Swapnil Bhartiya: What kind of roadmap do you have for the project? How do you see the evolution of the project itself?
Andres Meira: So this has been a new area for me; I’ve had to learn. The governance of OpenEEW as of today, like you mentioned, is now under the umbrella of the Linux Foundation. So this is now a Linux Foundation project and they have certain prerequisites. So we had to form a technical committee. This committee makes the steering decisions and creates the roadmap you mentioned. So, the roadmap is now published on the GitHub, and it’s a work in progress, but effectively we’re looking 12 months ahead and we’ve identified some areas that really need priority. Machine learning, as you mentioned, is definitely something that will be a huge change in this world because if we can detect earthquakes, potentially with just a single station with a much higher degree of certainty, then we can create networks that are less dense. So you can have something in Northern India and in Nepal, in Ecuador, with just a handful of sensors. So that’s a real Holy grail for us.
We also are asking on the roadmap for people to work with us in lots of other areas. In terms of the sensors themselves, we want to do more detection on the edge.

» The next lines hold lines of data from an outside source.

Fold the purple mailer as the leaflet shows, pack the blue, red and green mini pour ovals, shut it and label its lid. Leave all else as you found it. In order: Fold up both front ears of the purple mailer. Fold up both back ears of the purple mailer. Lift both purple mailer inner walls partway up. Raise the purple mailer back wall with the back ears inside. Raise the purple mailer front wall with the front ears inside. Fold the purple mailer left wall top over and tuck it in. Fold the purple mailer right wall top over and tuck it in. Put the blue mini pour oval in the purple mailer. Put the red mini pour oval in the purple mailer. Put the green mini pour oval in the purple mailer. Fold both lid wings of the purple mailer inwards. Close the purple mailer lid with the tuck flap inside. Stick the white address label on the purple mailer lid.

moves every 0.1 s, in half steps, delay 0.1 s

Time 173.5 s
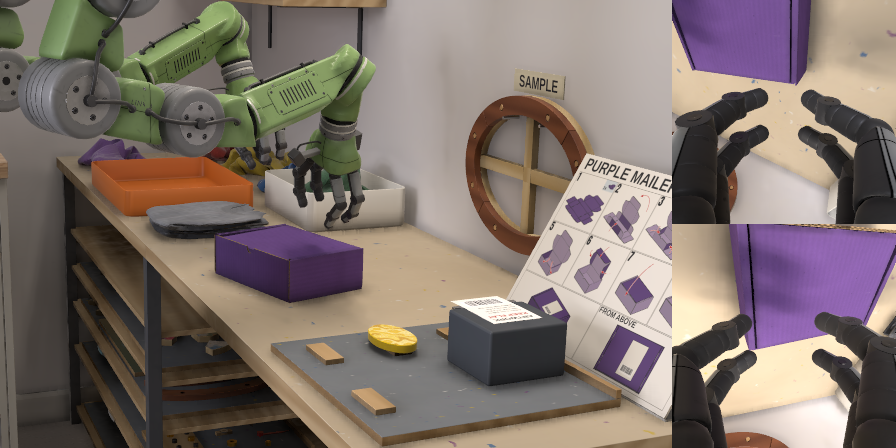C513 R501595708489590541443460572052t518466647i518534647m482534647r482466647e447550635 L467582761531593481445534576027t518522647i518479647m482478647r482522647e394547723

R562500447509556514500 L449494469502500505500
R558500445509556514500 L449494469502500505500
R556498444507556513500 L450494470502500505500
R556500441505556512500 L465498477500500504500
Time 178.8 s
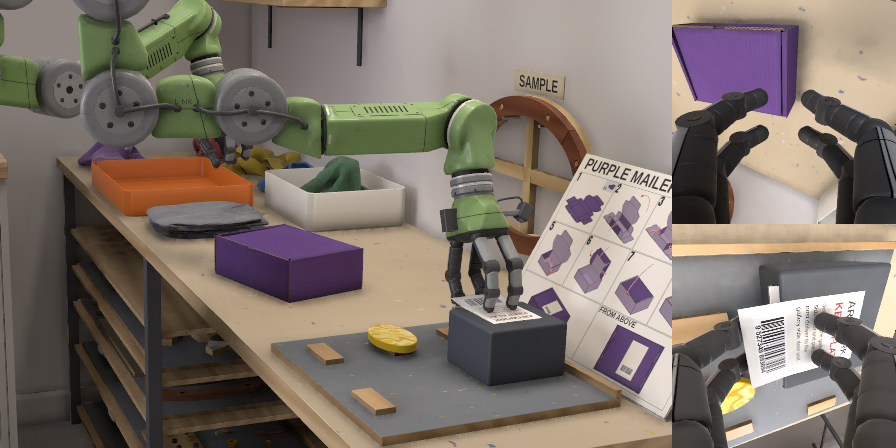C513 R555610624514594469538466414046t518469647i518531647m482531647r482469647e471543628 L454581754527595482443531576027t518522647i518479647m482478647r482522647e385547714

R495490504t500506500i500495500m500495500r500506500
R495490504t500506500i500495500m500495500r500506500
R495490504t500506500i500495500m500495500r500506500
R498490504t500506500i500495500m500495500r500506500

We feel that edge computing with the sensors is obviously a much better solution than what we do now, which has a lot of cloud detection. But if we can move a lot of that work to the actual devices, then I think we’re going to have much smarter networks and less telemetry, which opens up new connectivity options. So, the sensors as well are another area of priority on the road map.
Swapnil Bhartiya: What kind of people would you like to get involved with and how can they get involved?

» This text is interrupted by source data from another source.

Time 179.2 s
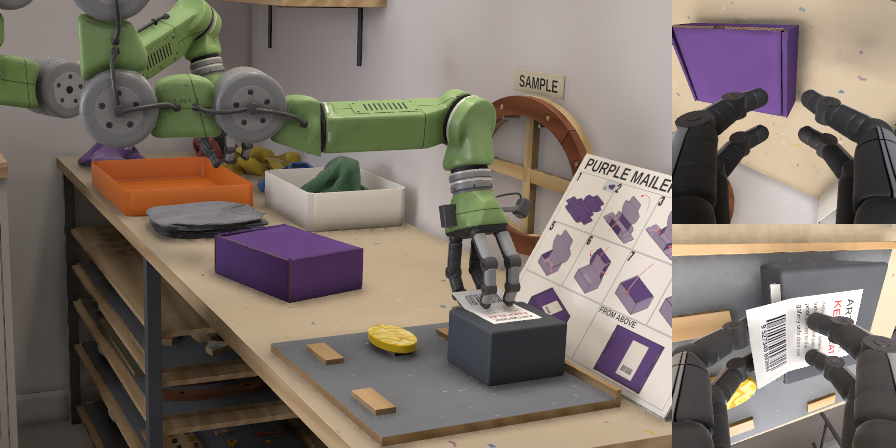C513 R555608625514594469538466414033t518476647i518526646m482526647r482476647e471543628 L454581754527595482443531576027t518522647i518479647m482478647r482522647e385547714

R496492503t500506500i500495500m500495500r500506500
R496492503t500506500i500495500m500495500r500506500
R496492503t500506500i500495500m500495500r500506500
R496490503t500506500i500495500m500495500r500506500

Andres Meira: So as of today, we’re formally announcing the initiative and I would really invite people to go to OpenEEW.com, where we’ve got a site that outlines some areas that people can get involved with. We’ve tried to consider what type of people would join the project. So you’re going to get seismologists. We have seismologists from Harvard University and from other areas. They’re most interested in the data from what we’ve seen so far. They’re going to be looking at the data sets that we’ve offered and some of them are already looking at machine learning. So there’s many things that they might be looking at. Of course, anyone involved with Python and machine learning, data scientists in general, might also do similar things. Ultimately, you can be agnostic about seismology. It shouldn’t put you off because we’ve tried to abstract it away. We’ve got down to the point where this is really just data.
Then we’ve also identified the engineers and the makers, and we’ve tried to guide them towards the repos, like the sensory posts. We are asking them to help us with the firmware and the hardware. And then we’ve got for your more typical full stack or front end developer, we’ve got some other repos that deal with the actual applications. How does the user get the data? How does the user get the alerts? There’s a lot of work we can be doing there as well.
So, different people might have different interests. Someone might just want to take it all. Maybe someone might want to start a network in the community, but isn’t technical and that’s fine. We have a Slack channel where people can join and people can say, “Hey, I’m in this part of the world and I’m looking for people to help me with the sensors. I can do this part.” Maybe an entrepreneur might want to join and look for the technical people.
So, we’re just open to anybody who is keen on the mission, and they’re welcome to join.